The difference between our results and the predictions from Nimmo & Matsuyama (2019) may be due to divergent assumptions about the interior structure of the primary. Rather than a monodisperse rubble pile, Nimmo & Matsuyama (2019) assumed that the primary has a coherent interior and is surrounded by a dissipative layer of regolith. It is unclear, of course, which of these models for the interior is more accurate for real NEAs. These findings illustrate how a seismic instrument may be able to reveal details of the interior seismic and physical structure of an asteroid through its response from tidal forcing.
Following DeMartini et al. (2019), we measured the acceleration in the strain along the primary's body axes, tracking the ground motion at those points on the asteroid's surface. We computed an eight-orbit time series at 0.1-s time-steps to determine the power spectral density (PSD) of the acceleration of the strain vector along the body axis that exhibited the largest strain (typically the x or y axis). The PSD reflects the distribution of power of tidal or seismic oscillation with frequency, providing a description of the spectral content of ground motion.
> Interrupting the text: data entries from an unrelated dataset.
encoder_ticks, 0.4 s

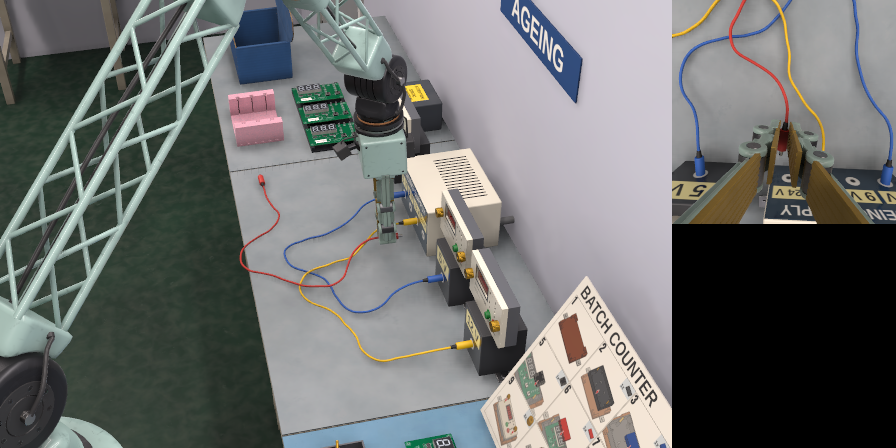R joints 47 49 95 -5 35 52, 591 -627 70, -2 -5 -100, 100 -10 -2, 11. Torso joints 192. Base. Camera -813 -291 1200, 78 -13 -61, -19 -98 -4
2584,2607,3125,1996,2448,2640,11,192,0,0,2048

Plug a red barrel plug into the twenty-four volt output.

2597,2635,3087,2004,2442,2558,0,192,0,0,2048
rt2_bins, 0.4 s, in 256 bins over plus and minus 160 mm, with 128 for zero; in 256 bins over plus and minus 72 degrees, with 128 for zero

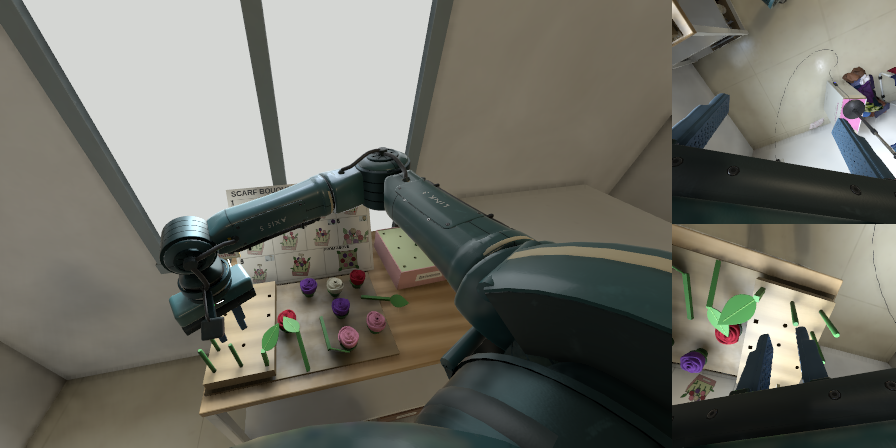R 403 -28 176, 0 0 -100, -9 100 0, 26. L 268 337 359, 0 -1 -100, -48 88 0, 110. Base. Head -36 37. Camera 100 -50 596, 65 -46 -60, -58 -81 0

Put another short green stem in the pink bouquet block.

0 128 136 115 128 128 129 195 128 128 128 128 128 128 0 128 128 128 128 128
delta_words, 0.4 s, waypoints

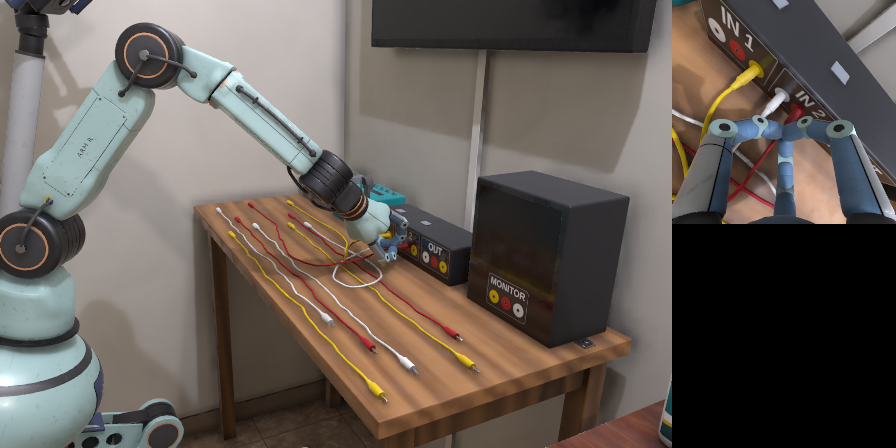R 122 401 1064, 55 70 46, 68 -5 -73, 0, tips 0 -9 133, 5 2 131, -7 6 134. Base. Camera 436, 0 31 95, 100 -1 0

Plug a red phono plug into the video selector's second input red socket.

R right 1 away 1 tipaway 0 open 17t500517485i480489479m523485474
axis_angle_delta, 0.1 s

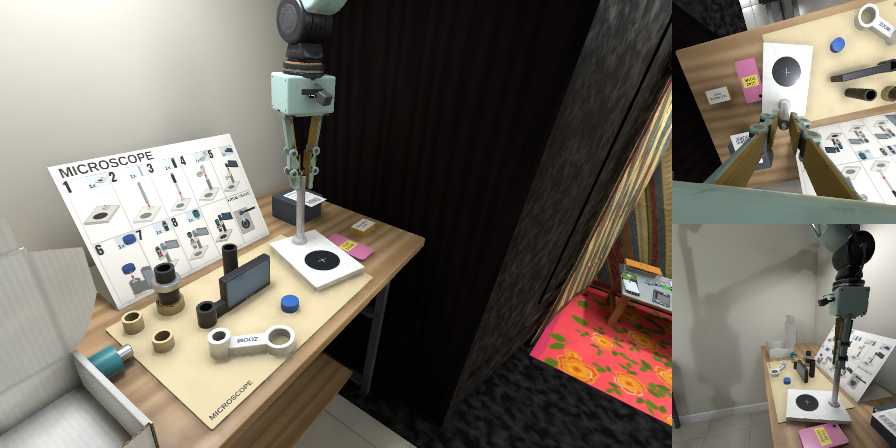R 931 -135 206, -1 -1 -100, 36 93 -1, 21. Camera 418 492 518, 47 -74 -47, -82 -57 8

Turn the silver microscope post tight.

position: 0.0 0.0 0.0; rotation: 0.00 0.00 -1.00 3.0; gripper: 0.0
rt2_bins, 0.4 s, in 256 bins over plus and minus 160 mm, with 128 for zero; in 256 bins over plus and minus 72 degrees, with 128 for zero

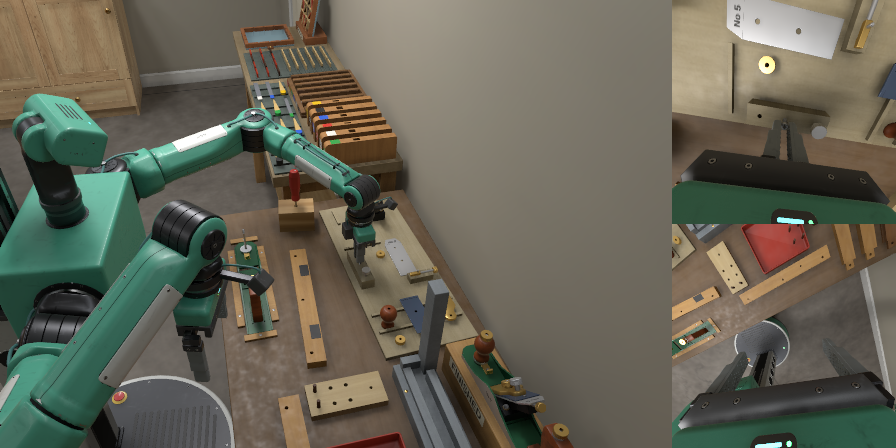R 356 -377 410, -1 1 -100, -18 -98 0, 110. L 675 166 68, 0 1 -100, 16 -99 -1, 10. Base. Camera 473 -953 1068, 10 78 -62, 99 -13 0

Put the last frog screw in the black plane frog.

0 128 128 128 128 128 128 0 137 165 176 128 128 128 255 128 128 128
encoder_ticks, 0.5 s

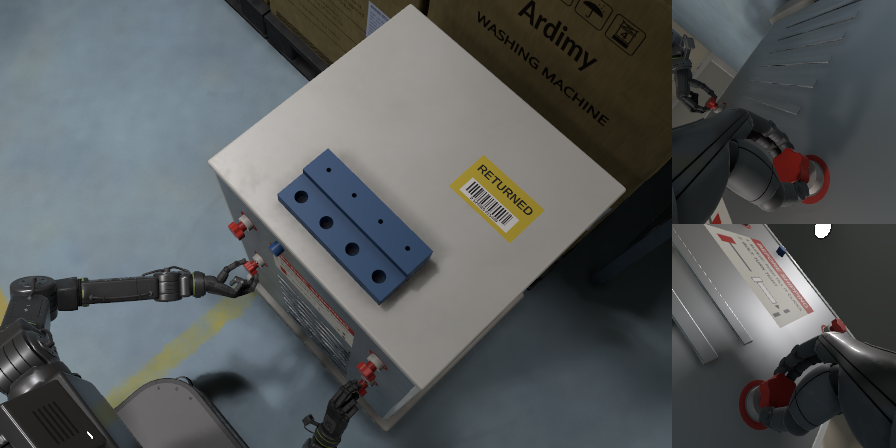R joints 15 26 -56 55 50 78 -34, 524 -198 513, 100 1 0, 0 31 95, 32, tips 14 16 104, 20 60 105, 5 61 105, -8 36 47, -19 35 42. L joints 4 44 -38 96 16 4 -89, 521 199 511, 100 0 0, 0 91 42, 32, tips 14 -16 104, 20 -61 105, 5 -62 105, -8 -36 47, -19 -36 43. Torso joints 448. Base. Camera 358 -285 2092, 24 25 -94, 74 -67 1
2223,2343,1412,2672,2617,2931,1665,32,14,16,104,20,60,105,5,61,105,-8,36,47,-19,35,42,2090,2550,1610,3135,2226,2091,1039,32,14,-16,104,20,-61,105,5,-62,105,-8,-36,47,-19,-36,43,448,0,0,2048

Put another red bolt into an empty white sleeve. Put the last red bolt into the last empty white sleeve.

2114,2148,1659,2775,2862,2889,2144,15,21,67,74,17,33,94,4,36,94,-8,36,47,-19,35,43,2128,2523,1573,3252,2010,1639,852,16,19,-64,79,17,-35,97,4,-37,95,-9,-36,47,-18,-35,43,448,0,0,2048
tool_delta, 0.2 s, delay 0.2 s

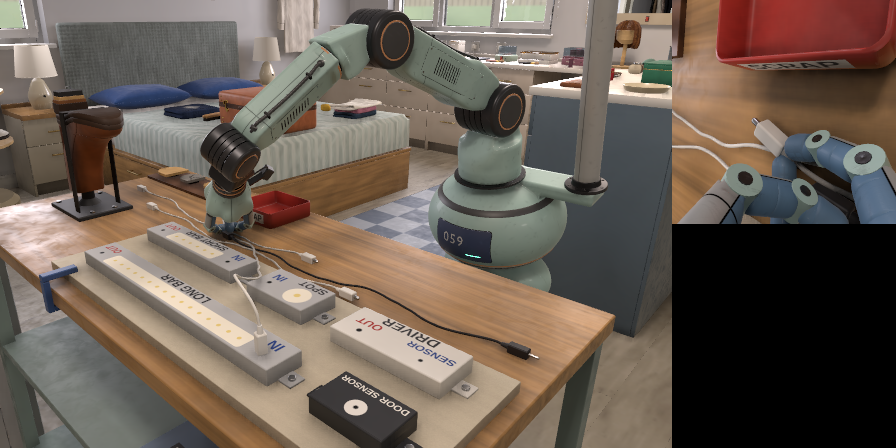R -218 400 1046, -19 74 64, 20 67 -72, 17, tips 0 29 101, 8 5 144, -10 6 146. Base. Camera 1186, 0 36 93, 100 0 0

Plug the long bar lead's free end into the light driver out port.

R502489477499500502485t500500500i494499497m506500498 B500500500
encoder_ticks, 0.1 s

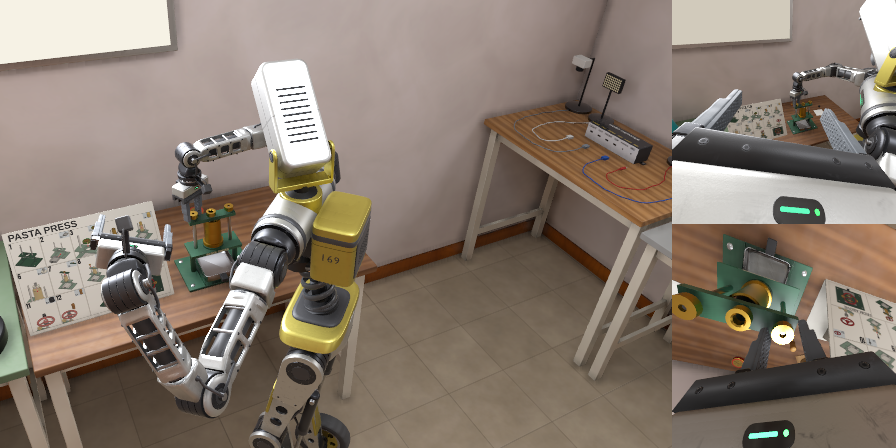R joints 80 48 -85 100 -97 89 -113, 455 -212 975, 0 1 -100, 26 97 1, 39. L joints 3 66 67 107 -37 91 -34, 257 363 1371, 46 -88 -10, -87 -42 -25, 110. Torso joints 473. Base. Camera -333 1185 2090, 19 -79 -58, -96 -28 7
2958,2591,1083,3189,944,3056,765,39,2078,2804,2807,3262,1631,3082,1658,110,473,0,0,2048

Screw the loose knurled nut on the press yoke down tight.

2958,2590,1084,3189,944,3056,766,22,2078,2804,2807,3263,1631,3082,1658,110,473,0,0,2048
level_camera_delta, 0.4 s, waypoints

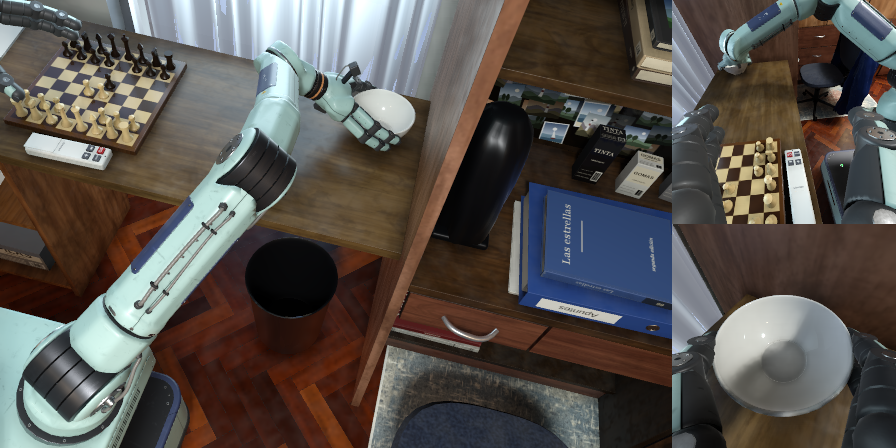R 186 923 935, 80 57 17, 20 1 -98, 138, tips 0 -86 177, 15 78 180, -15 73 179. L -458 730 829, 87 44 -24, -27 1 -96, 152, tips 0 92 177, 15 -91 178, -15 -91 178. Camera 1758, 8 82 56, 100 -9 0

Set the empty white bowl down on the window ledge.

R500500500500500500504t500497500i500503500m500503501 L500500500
We calculated the PSD by means of MATLAB's periodogram function, using the default rectangular window and a discrete Fourier transform length equal to the signal length.
In Fig. 5, we show the resulting PSD for a simulated kilometre-sized rubble pile where Es = 15 MPa and |${v}_{p\ }$| = 70 m s−1. The PSD of the simulated tidal deformation is compared with that of the self-noise from the InSight SEIS Very Broadband (VBB) and Short Period (SP) seismometers (Mimoun et al. 2017; Lognonné et al. 2019), as well as from an SP flight candidate instrument developed by the University of Arizona based on a commercial sensor by Silicon Audio, Inc. (Marusiak et al. 2020; Marusiak et al. 2021). The modelled low-frequency (≲10–4 Hz) signals of whole-body deformation driven by the spin period and tidal cycle are powerful enough that they may be detectable by an SP seismic instrument.

Self-noise of the InSight SEIS VBB (dark red) and SP (gold) seismometers (Mimoun et al. 2017; Lognonné et al. 2019) and the Silicon Audio SP seismometer (dark blue) compared to the predicted ground motion of the major axis of the primary asteroid in the modelled binary system (cyan). The time series used to compute the ground motion (Fig. 6) was from eight orbits. For reference, the New High Noise Model and New Low Noise Model for Earth (Peterson 1993) are shown (black dashed lines).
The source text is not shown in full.